Today we're going to dive a little deeper down the leader rabbit hole. Before we do so let's do a quick rehash on leaders and their purpose. In our first piece we
covered that at the most basic level, a leader is a piece of fishing line designed to connect the thick, colored fly line to a fly.
As you know, some fly designs are heavier than others, no fly will generally be heavy enough to create the kind of kinetic energy you need to pull the line out as happens with a spinning outfit. The weight of the fly line itself does that. In a proper cast, you generate that energy by forming a moving loop with the line in the air, with the rod aimed in the direction you want the line to go, and at the very end of the cast, that energy has been dispelled when the fly lands on the water.
In essence, While the heavier fly line provides the weight necessary to complete a fly cast, the leader serves as a thin, clear connecter to the fly to avoid spooking fish. It also allows for clean unfurling of the line at the end of each cast.
We're going to take a look at how leaders are built. This includes their overall construction, their diameter, typical materials, and the sections or components. We'll build on this in future articles on how these different characteristics are evaluated to pick the right leader for a fishing situation and / or a fly. So without further adieu...
Most leaders you'll find at the store are tapered in thickness from one end to the other. The thick end, or "butt section," is attached to the fly line and provides stiffness and strength to the top of the leader. The thinner end will attach to tippet and ensures a more delicate presentation of the fly.
For a smooth transition from fly line to leader, it is important that the butt section be the right size. Leaders with butt sections that are too small or too large a diameter will tend hinge, jerk, or fail to lay out smoothly. In general, leader butt diameter should be approximately two thirds the diameter of the tip of the fly line. For normal trout fishing, leader butts should be .019-.023".
The fly fishing tippet is the lightweight portion of material at the end of the leader that will be attached to the fly. Using the lightest, yet strongest, tippet possible without having the fish notice it is the key here. This is where you can keep the same leader section attached, but change your tippet size depending on the nature of the fishing you are doing and the situation at hand.
The X System
The ‘X’ rating system for fly fishing leader and tippet is confusing at first, but doesn’t need to be. I’d like to touch on this a bit to help relieve some of the confusion that many newcomers to fly fishing have with fly fishing leader and tippet material.

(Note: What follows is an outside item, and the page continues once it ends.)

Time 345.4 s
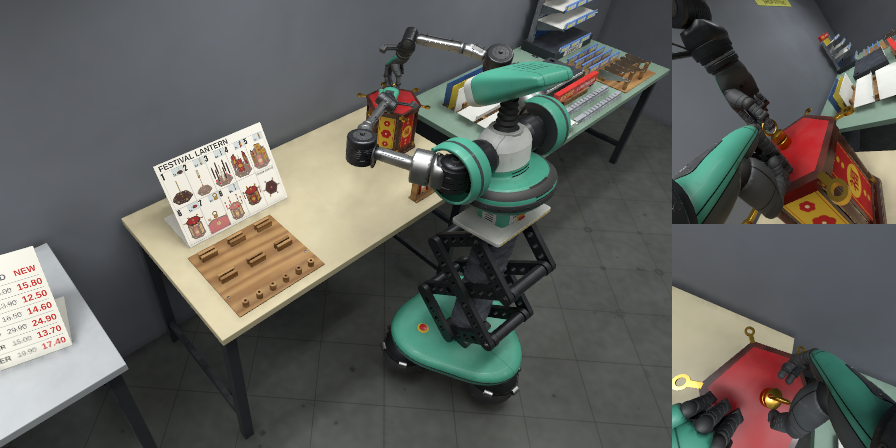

Manufacturers use a simple rating system, denoted by the ‘X’, that describes the breaking strength and diameter of the fly fishing leader and tippet material. The typical scale that these run on are a range from 03X down to 8X, with 03X being the thickest and strongest and 8X being the thinnest and lightest. So basically the ‘X’ size of leader determines how strong and how thick or thin the leader and tippet are.
Here’s a simple chart showing typical fly fishing leader and tippet sizes on the ‘X’ Rating scale:
Breaking Strength (lbs)
Recommended Fly Size
There are 2 main types of tippet that are categorized by the material used in each. The first is Monofilament, which is generalized by lower poundage, lower prices, and a diverse range of uses for most species. The second is Fluorocarbon, which is typically stronger, more expensive, and is reserved for occasions that require a more durable line.
Monofilament is the most commonly used in fly rigs. Think of it as the “go-to”, the fly line you use in every situation.
Quick note....take care not to leave monofilament out in direct sunlight as UV rays will deteriorate it. I would suggest that before each fishing trip, take a few moments to inspect your line for any kinks, knots, and cuts that seem to compromise the strength of the line. Even more surprisingly, much like humans tippet can even become bruised. This is usually when it takes a beating against rocks and turns the areas a foggy white.
As we have discussed, most leaders will be built with some type of taper. Both knotless and knotted leaders are heavier at the fly line connection and lighter or thinner at the fly or tippet end. The tapering of the leader allows the leader to slow gradually. The gradually thinning leader is slowed by the friction of the air it is passing through. As we mentioned earlier, the diameter of the tippet end is determined by the size of the fly attached. This is because larger flies require greater energy to carry them through the friction of the air. Small flies need less energy to lay out fully at the target. Below is a general breakdown of how a leader is tapered.
Butt section: A heavy part that ties to the fly line. (60%) The butt section is approximately two thirds the diameter of tip of fly line. (.020”-.025”)
Taper: A transition section that reduces size to tippet. (20%)
Tippet: A fine portion of leader that ties to fly. ( 20%) The tippet should be approximately 18" to 36” depending on water conditions. To accomplish this, additional tippet can be added after the leader is attached.
To wrap this up, many fly fishers take this information for granted. They reach into their bag and grab whatever leader they can find that's in reasonably fishable shape. They don't pay attention to the fact that they have swapped out 20 many flies that the tippet section is gone, and they now have a 3' leader that is nearly 4 times thicker in diameter than it should be. Next we'll be covering how you should evaluate the info from this article to select the right leader, and than how to maintain that leader in good fishable condition.